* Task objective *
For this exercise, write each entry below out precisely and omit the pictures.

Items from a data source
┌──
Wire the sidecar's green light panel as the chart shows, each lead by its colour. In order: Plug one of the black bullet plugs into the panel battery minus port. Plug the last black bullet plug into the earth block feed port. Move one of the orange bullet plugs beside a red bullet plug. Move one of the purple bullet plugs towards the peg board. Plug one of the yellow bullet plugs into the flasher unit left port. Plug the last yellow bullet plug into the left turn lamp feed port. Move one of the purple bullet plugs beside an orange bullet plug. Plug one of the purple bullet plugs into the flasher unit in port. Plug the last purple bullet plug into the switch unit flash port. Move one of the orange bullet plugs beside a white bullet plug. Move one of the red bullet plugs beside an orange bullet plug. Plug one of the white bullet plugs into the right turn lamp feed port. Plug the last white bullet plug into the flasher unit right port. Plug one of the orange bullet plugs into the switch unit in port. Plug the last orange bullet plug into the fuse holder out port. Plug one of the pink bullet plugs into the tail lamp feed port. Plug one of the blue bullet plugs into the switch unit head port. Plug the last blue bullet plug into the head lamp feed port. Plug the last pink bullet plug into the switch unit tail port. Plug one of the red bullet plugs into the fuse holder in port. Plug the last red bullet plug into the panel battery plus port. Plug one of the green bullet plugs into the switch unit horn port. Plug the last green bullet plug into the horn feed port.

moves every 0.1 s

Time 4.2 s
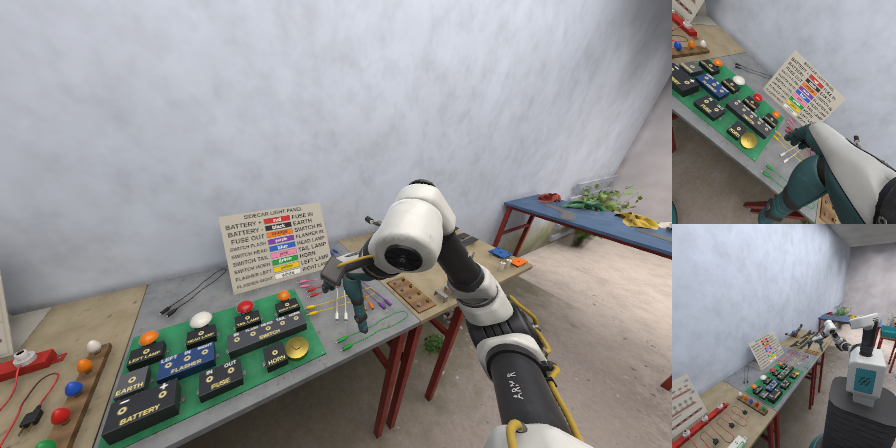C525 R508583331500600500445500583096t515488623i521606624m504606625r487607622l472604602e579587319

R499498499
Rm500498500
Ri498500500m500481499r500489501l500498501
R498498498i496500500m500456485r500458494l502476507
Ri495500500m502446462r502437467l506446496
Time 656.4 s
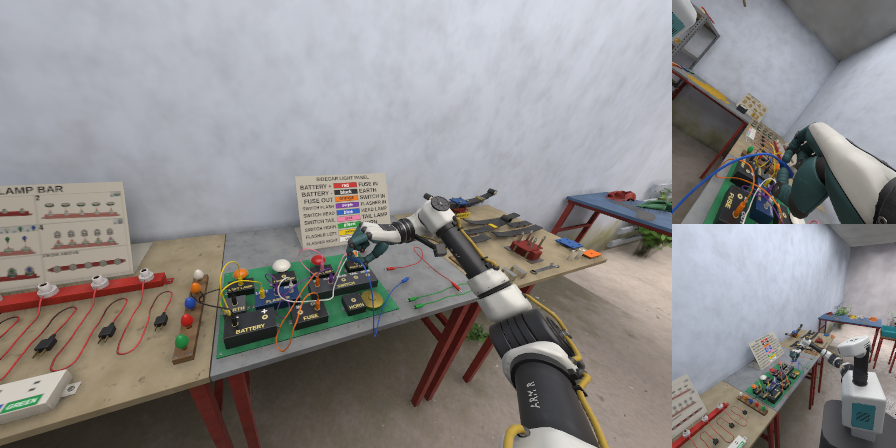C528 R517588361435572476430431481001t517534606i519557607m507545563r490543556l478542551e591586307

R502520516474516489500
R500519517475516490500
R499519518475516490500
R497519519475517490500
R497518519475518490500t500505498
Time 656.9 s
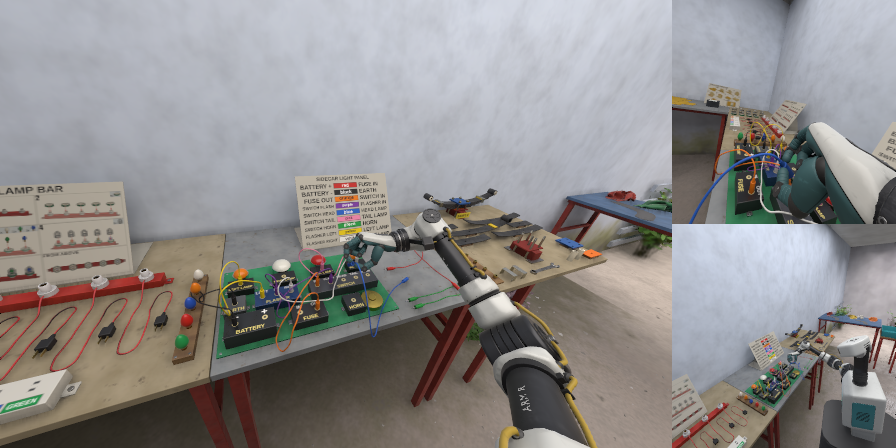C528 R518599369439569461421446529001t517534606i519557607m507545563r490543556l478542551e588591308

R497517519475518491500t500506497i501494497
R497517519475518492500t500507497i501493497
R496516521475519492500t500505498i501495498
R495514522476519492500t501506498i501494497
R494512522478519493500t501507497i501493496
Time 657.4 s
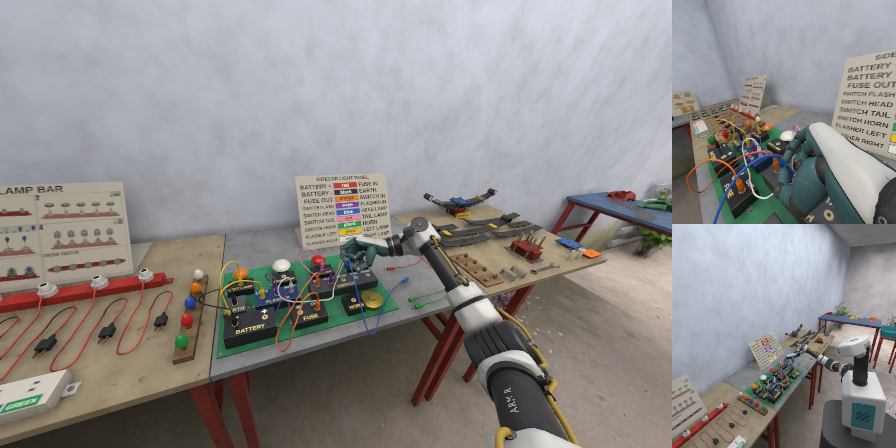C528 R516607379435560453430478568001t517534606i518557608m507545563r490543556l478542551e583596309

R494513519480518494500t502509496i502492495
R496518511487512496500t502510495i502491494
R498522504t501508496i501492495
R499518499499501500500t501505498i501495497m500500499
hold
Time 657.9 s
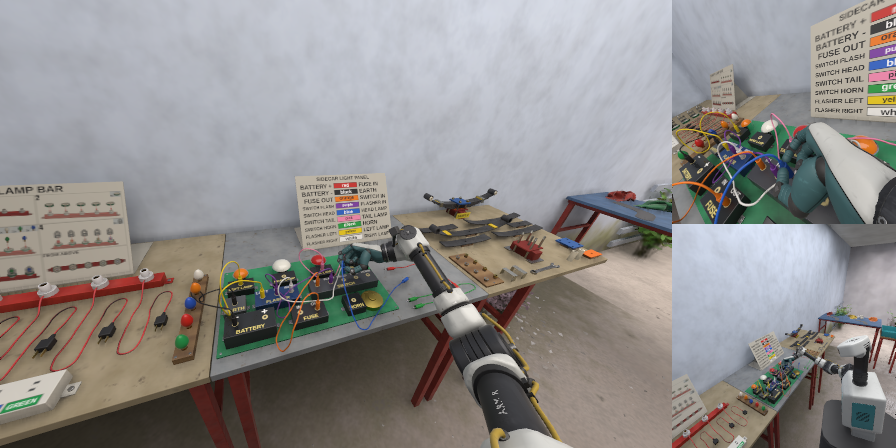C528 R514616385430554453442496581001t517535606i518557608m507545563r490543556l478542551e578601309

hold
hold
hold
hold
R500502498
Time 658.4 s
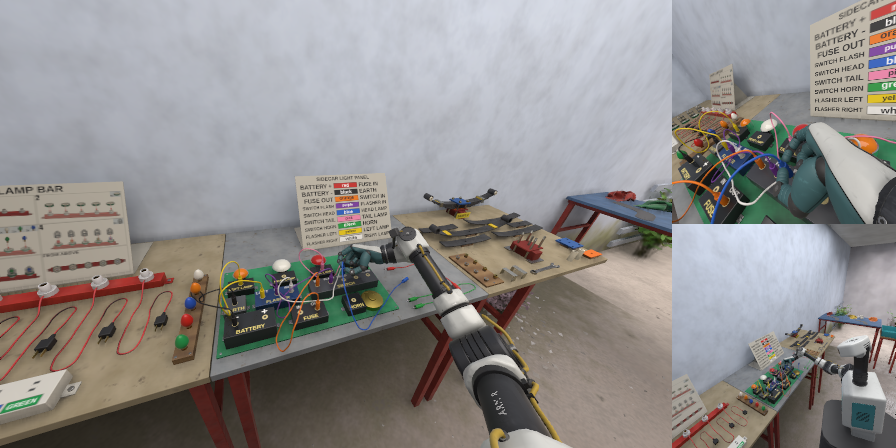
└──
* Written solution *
Wire the sidecar's green light panel as the chart shows, each lead by its colour. In order: Plug one of the black bullet plugs into the panel battery minus port. Plug the last black bullet plug into the earth block feed port. Move one of the orange bullet plugs beside a red bullet plug. Move one of the purple bullet plugs towards the peg board. Plug one of the yellow bullet plugs into the flasher unit left port. Plug the last yellow bullet plug into the left turn lamp feed port. Move one of the purple bullet plugs beside an orange bullet plug. Plug one of the purple bullet plugs into the flasher unit in port. Plug the last purple bullet plug into the switch unit flash port. Move one of the orange bullet plugs beside a white bullet plug. Move one of the red bullet plugs beside an orange bullet plug. Plug one of the white bullet plugs into the right turn lamp feed port. Plug the last white bullet plug into the flasher unit right port. Plug one of the orange bullet plugs into the switch unit in port. Plug the last orange bullet plug into the fuse holder out port. Plug one of the pink bullet plugs into the tail lamp feed port. Plug one of the blue bullet plugs into the switch unit head port. Plug the last blue bullet plug into the head lamp feed port. Plug the last pink bullet plug into the switch unit tail port. Plug one of the red bullet plugs into the fuse holder in port. Plug the last red bullet plug into the panel battery plus port. Plug one of the green bullet plugs into the switch unit horn port. Plug the last green bullet plug into the horn feed port.

moves every 0.1 s

Time 4.2 s
C525 R508583331500600500445500583096t515488623i521606624m504606625r487607622l472604602e579587319

R499498499
Rm500498500
Ri498500500m500481499r500489501l500498501
R498498498i496500500m500456485r500458494l502476507
Ri495500500m502446462r502437467l506446496
Time 656.4 s
C528 R517588361435572476430431481001t517534606i519557607m507545563r490543556l478542551e591586307

R502520516474516489500
R500519517475516490500
R499519518475516490500
R497519519475517490500
R497518519475518490500t500505498
Time 656.9 s
C528 R518599369439569461421446529001t517534606i519557607m507545563r490543556l478542551e588591308

R497517519475518491500t500506497i501494497
R497517519475518492500t500507497i501493497
R496516521475519492500t500505498i501495498
R495514522476519492500t501506498i501494497
R494512522478519493500t501507497i501493496
Time 657.4 s
C528 R516607379435560453430478568001t517534606i518557608m507545563r490543556l478542551e583596309

R494513519480518494500t502509496i502492495
R496518511487512496500t502510495i502491494
R498522504t501508496i501492495
R499518499499501500500t501505498i501495497m500500499
hold
Time 657.9 s
C528 R514616385430554453442496581001t517535606i518557608m507545563r490543556l478542551e578601309

hold
hold
hold
hold
R500502498
Time 658.4 s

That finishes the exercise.